Я, Ряскин и Богомол вылезли осторожно, не производя лишнего шума. Следом за нами двигался Вася. Он с глухим стуком свалился с подоконника в кусты. Будто мешок картошки кто-то кинул. Пару минут Мишин кряхтел, поднимаясь на ноги, а потом вообще сказал, что его немного мутит. Видимо, при падении что-то себе повредил. Опять же, со словов Толстяка. По мне, Васей можно стены ломать, особого вреда не будет.
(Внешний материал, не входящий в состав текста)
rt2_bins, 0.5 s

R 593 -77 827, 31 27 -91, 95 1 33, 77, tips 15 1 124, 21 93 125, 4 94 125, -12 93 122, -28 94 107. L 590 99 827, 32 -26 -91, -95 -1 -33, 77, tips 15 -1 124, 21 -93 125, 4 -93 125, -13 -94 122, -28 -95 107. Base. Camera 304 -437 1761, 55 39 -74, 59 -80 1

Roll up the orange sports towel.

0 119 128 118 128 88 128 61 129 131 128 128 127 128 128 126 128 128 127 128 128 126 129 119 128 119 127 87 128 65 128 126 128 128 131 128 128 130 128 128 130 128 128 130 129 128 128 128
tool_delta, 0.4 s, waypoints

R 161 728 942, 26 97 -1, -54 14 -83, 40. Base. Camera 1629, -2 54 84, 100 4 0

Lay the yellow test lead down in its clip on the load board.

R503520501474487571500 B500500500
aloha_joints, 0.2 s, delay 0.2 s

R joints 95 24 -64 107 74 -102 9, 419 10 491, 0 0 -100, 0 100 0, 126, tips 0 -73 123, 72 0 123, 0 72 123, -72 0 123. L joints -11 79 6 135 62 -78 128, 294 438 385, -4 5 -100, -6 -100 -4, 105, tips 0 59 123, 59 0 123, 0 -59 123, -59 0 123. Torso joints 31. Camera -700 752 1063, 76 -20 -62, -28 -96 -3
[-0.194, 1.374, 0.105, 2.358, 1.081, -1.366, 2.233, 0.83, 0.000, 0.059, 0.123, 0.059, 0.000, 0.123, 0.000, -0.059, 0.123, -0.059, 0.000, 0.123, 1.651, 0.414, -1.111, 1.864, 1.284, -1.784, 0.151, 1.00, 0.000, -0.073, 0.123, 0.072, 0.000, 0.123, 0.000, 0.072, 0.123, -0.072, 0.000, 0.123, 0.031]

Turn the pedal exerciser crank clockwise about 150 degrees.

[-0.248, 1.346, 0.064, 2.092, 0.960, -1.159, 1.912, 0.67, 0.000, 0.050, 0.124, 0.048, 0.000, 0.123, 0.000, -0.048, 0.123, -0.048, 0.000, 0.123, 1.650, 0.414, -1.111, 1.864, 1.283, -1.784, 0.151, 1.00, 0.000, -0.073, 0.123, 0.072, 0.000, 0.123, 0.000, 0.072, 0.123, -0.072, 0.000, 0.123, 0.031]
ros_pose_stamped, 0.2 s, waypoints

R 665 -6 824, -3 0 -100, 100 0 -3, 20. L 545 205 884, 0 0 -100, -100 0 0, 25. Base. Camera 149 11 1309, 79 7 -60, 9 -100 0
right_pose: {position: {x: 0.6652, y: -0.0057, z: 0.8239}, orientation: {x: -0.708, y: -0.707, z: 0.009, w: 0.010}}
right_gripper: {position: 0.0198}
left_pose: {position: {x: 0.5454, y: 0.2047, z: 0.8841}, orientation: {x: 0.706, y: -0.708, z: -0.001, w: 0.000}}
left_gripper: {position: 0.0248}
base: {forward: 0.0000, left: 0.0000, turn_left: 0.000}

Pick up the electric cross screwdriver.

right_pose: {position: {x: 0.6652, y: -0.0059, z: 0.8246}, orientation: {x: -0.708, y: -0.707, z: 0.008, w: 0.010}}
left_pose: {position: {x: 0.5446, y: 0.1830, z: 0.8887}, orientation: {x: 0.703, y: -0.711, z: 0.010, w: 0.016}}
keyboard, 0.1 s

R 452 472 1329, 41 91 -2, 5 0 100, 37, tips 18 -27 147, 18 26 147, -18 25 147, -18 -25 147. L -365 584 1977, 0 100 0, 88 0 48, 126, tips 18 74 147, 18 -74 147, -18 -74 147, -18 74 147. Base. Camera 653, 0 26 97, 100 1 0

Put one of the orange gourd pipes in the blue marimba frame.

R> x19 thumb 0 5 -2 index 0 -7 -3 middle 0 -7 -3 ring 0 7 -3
Васе, естественно. От стен ни черта не останется.
— Слушай, — Я подошел к Толстяку и одним рывком, ухватив его за футболку, поднял на ноги. Чему, кстати, сам изрядно удивился. Просто весу в этом подростке было килограммов сто, не меньше. Списал на злость, которая мной в тот момент руководила. — Я тебе сейчас что-нибудь сломаю. Честное слово. Просто так. Ради собственного спокойствия. Ну, и заодно, чтоб ты ныл по реальному поводу. Выбирай, рука или нога? Могу сразу и то, и другое.
— Да все, все… — Вася вырвался, отряхнулся, поправил штаны, которые врезались ему в живот. — Я готов, идем. Два слова уже нельзя сказать…
Толстяк резво направился прочь от корпуса. Остальные, переглянувшись, двинулись за ним.
А вот дальше все немного пошло не в ту сторону. Правда, я пока еще об этом не знал. К сожалению. Иначе ночь сложилась бы по-другому. Однако в тот момент я свято верил, что все идёт просто отлично.
Письмо было вручено Богомолу в тот момент, когда Толстяк, испугавшись моей угрозы, рванул вперёд. Вручено Ряскиным, который протянул свёрнутый лист Богомолу, напомнив, кто именно является адресатом. Наш странный товарищ зажал записку в руке, при этом неадекватно улыбаясь. Впрочем, как всегда.
Мы планировали вместе дойти до административного здания, разыскать Элеонору, потом спрятаться где-нибудь в кустах и проконтролировать, чтоб Богомол наверняка отдал записку ей. Но когда отошли от окна и направились в сторону аллеи, из-за угла появилась Селедка.
— Ванечкин! — Она быстрым шагом двинулась ко мне. — Ищу тебя везде.
— Пацаны, идите, я подожду вас здесь. — Махнул рукой своим товарищам, намекая, чтоб они свалили. Потому как с Селедкой надо говорить наедине. Тема слишком важная.